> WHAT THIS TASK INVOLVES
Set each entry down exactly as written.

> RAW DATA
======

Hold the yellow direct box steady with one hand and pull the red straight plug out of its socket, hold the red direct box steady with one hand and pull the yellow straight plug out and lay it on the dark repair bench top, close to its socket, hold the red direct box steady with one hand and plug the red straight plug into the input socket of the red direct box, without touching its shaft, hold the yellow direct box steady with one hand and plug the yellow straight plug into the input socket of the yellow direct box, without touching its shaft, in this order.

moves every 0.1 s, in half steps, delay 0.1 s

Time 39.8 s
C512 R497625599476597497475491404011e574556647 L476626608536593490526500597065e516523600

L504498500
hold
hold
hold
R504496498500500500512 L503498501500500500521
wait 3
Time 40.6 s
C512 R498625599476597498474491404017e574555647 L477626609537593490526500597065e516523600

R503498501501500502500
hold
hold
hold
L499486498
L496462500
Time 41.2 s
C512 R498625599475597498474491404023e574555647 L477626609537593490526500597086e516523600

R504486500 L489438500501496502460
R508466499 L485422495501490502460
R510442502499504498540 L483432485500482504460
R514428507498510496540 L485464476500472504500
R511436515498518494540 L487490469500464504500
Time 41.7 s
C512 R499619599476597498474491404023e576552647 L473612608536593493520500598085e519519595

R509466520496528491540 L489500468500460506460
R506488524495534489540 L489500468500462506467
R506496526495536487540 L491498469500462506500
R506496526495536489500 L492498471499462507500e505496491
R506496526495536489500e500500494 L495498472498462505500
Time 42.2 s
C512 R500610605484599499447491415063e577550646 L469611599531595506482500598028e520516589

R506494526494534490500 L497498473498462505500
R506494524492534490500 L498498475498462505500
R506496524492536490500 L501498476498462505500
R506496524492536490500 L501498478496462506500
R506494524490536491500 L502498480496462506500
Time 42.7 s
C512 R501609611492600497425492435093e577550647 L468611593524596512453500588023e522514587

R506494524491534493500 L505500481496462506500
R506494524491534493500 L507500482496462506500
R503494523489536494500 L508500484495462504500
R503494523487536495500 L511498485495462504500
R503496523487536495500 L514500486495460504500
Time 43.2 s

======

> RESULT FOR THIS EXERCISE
Hold the yellow direct box steady with one hand and pull the red straight plug out of its socket, hold the red direct box steady with one hand and pull the yellow straight plug out and lay it on the dark repair bench top, close to its socket, hold the red direct box steady with one hand and plug the red straight plug into the input socket of the red direct box, without touching its shaft, hold the yellow direct box steady with one hand and plug the yellow straight plug into the input socket of the yellow direct box, without touching its shaft, in this order.

moves every 0.1 s, in half steps, delay 0.1 s

Time 39.8 s
C512 R497625599476597497475491404011e574556647 L476626608536593490526500597065e516523600

L504498500
hold
hold
hold
R504496498500500500512 L503498501500500500521
wait 3
Time 40.6 s
C512 R498625599476597498474491404017e574555647 L477626609537593490526500597065e516523600

R503498501501500502500
hold
hold
hold
L499486498
L496462500
Time 41.2 s
C512 R498625599475597498474491404023e574555647 L477626609537593490526500597086e516523600

R504486500 L489438500501496502460
R508466499 L485422495501490502460
R510442502499504498540 L483432485500482504460
R514428507498510496540 L485464476500472504500
R511436515498518494540 L487490469500464504500
Time 41.7 s
C512 R499619599476597498474491404023e576552647 L473612608536593493520500598085e519519595

R509466520496528491540 L489500468500460506460
R506488524495534489540 L489500468500462506467
R506496526495536487540 L491498469500462506500
R506496526495536489500 L492498471499462507500e505496491
R506496526495536489500e500500494 L495498472498462505500
Time 42.2 s
C512 R500610605484599499447491415063e577550646 L469611599531595506482500598028e520516589

R506494526494534490500 L497498473498462505500
R506494524492534490500 L498498475498462505500
R506496524492536490500 L501498476498462505500
R506496524492536490500 L501498478496462506500
R506494524490536491500 L502498480496462506500
Time 42.7 s
C512 R501609611492600497425492435093e577550647 L468611593524596512453500588023e522514587

R506494524491534493500 L505500481496462506500
R506494524491534493500 L507500482496462506500
R503494523489536494500 L508500484495462504500
R503494523487536495500 L511498485495462504500
R503496523487536495500 L514500486495460504500
Time 43.2 s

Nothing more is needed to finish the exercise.